Николь выслушала его и пнула ногой ящик с патронами. Девушка злилась. Надо было что-то делать.
– Николь, – сказал он, проводил за дальний поворот последний грузовик, – ты очень красивая девушка. Когда мы отомстим бошам за твоих родителей и за моего отца, мы сделаем всё, что ты захочешь.
– Правда?
– Вот те крест! – И Иван перекрестился.
– Смотри, ты поклялся! – Николь погрозила ему пальцем.
Он обнял её за плечи, поцеловал в щёку. Щека Николь сразу запылала густым румянцем. Волосы её пахли травой. Волосы девушек из Подлесного пахли так же…
Пока Николь приходила в себя, Иван взял пулемёт за ручку и, низко припадая к траве и прикрываясь от дороги высокими зарослями кипрея, побежал к соснам.

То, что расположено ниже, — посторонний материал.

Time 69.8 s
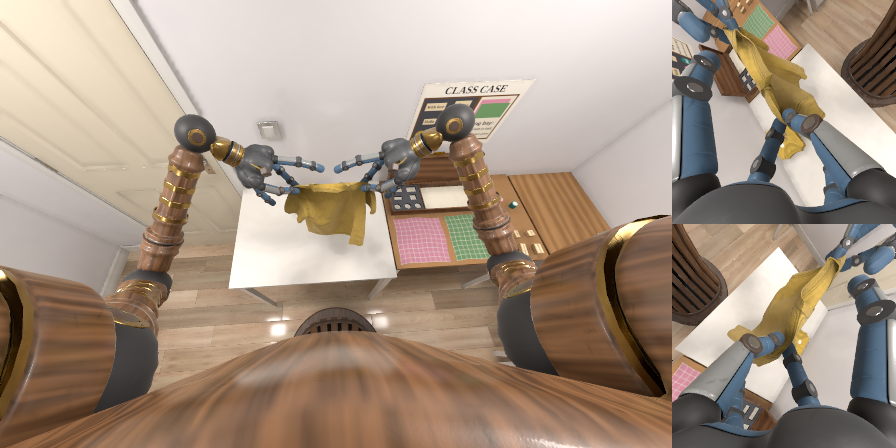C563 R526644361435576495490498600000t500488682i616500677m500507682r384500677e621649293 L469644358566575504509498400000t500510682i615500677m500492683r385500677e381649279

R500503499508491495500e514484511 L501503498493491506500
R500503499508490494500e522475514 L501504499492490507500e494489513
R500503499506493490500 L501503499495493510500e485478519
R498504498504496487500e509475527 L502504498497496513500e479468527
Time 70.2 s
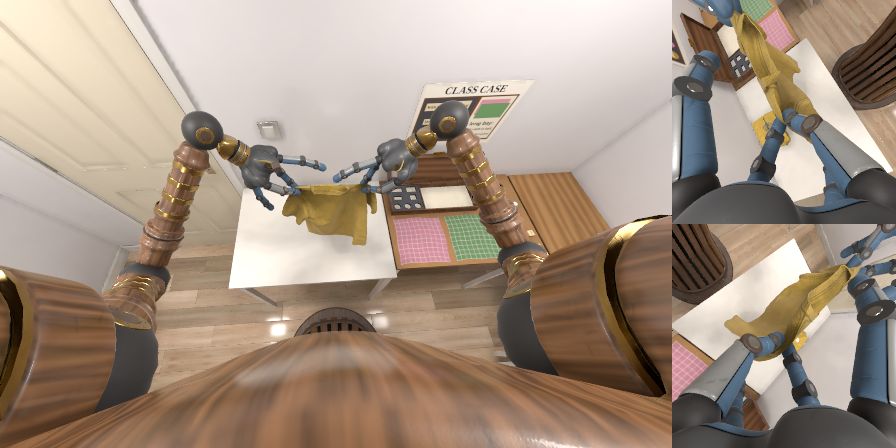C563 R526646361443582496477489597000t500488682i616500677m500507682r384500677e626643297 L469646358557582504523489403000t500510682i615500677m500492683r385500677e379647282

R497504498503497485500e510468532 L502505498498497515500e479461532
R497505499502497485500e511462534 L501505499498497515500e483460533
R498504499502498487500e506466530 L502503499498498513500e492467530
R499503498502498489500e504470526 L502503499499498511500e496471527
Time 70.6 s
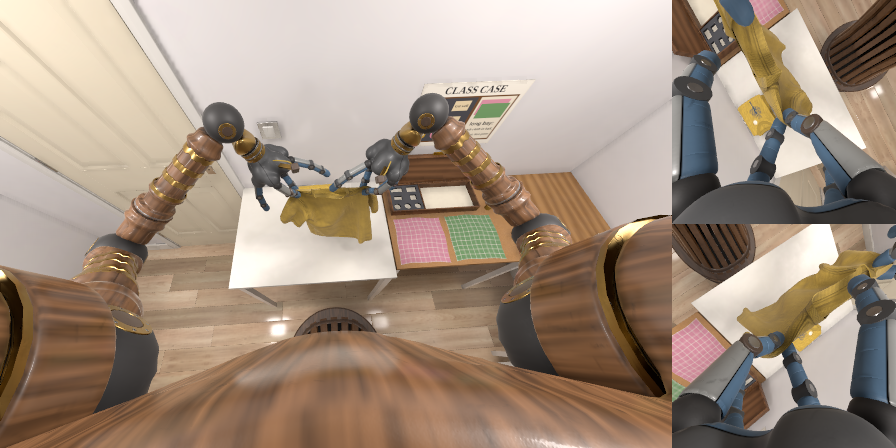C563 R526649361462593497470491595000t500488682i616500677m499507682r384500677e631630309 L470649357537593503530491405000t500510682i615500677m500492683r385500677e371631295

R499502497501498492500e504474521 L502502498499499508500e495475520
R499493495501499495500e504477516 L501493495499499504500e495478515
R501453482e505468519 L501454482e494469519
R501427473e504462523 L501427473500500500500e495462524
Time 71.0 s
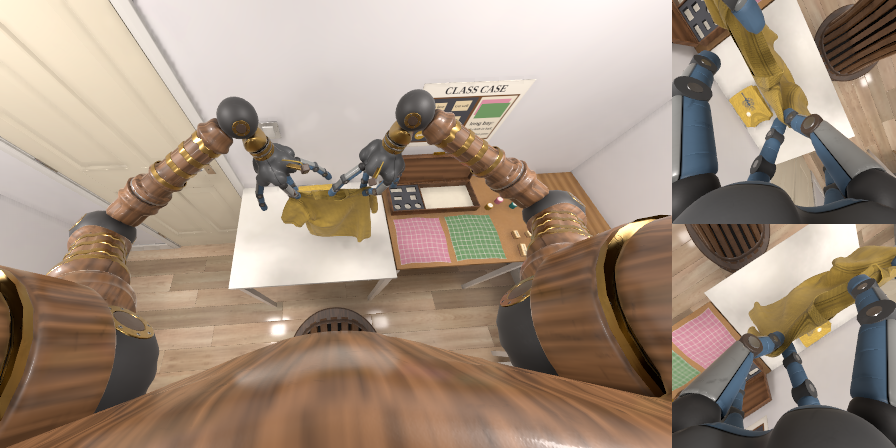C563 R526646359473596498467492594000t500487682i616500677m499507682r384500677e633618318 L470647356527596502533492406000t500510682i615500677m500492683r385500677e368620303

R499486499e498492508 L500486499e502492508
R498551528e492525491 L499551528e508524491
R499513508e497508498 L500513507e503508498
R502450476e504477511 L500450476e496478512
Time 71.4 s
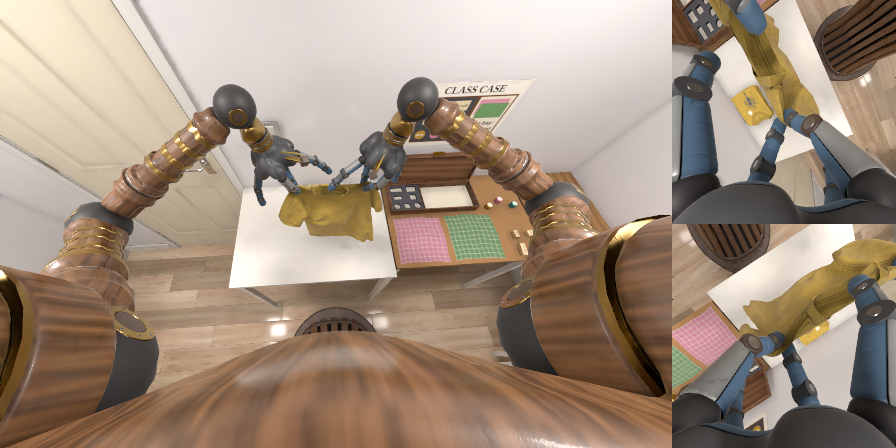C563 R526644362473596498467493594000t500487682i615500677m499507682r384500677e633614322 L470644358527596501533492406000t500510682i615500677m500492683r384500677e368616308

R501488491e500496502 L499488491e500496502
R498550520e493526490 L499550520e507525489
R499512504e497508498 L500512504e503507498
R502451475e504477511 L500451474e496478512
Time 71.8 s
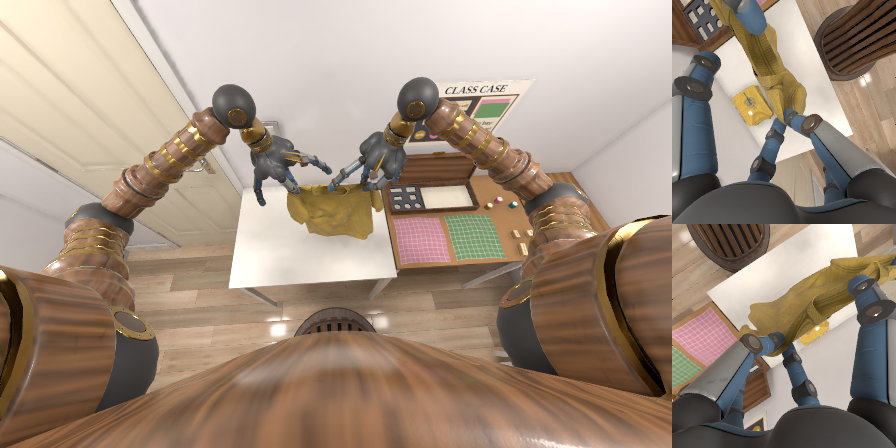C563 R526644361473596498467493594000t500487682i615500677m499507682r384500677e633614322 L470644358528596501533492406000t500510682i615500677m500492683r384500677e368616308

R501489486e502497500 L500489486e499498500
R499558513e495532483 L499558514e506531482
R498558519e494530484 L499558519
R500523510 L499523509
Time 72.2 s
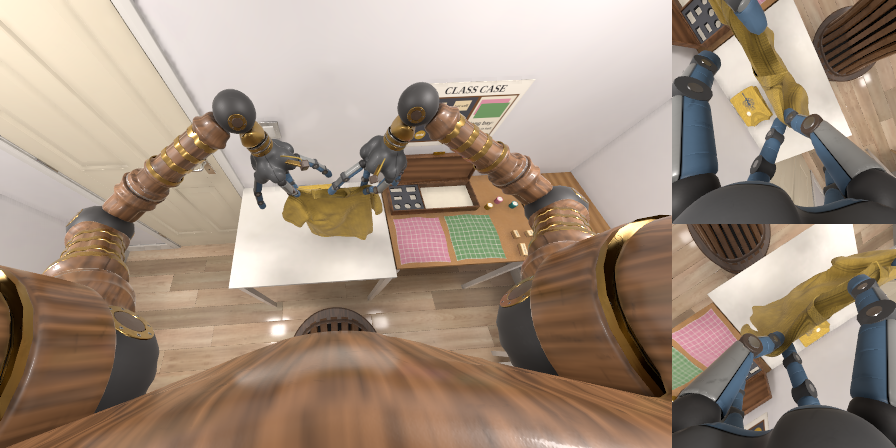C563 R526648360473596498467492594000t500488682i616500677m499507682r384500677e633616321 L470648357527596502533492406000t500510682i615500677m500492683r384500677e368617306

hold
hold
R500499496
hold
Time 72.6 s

В соснах пахло разогретой на солнце смолой. В мае здесь было уже по-летнему тепло. Там и тут лежали серые камни, обросшие лишаем. По ним бегали шустрые ящерицы.
– Уходим? – спросил его по-французски проводник.
– Подождём Николь и уходим, – по обыкновению путая французские слова с немецкими и дополняя их жестами, ответил Иван.
К его манере разговаривать в отряде уже привыкли и хорошо понимали.
День прошёл в маете, в ожидании, когда солнце уйдёт за горы, обрамлённые хвойным лесом. Кто спал, кто просто притворялся. Впереди был первый настоящий бой отряда «Маки де Лор». Для большинства партизан тоже первый. Никто не знал, с кем они столкнутся уже на рассвете. Что их ждёт? Удача? Поражение? А вдруг колонна окажется слишком большой? С охраной. С крупнокалиберными пулемётами или скорострельным зенитным автоматом. Его они опасались больше всего.
Иван доложил Арману свой план и предупредил:
– Если в колонне будет зенитное сопровождение, её лучше не трогать. Подождать следующую.
– Иван! – засмеялся Арман. – Неужели ты боишься зенитной установки бошей? Мы просто должны в первую очередь уничтожить её вместе с расчётом. Вот и всё! И у бошей больше не будет этой установки!
В сумерках они собрались. Уничтожили все следы днёвки. Проверили оружие и двинулись вслед за проводником, соблюдая дистанцию в двадцать метров.
Через час собрались в сосняке. Арман поставил боевую задачу.
– Место сбора – здесь. Назад пойдём другой дорогой. На запасную базу. Если во время боя или в дороге разойдёмся, на основную базу не возвращаться. Это приказ.
Вначале к дороге ушло боевое охранение. Вскоре вернулось. Всё было тихо.
Когда Арман расставил людей и уже начали окапываться, по дороге прострекотал одиночный мотоцикл. За ним такая же одинокая легковушка. А спустя полчаса прошла большая колонна в тридцать грузовиков.
Иван отбросил землю, углубил окоп на штык. Затем выложил из плитняка бруствер. Камни ему послушно таскала Николь. Закончив с основным окопом, чуть выше, в зарослях ежевики отрыли запасную позицию.
– Иван, – спросила его Николь, когда они закончили работу и начали готовиться ко сну, – спать мы будем в одной постели?
– В одном окопе, – поправил он её.
Она улыбнулась.
Спали не больше часа. Начало светать.
На рассвете к ним пришёл Арман. Лицо у него было расстроенным.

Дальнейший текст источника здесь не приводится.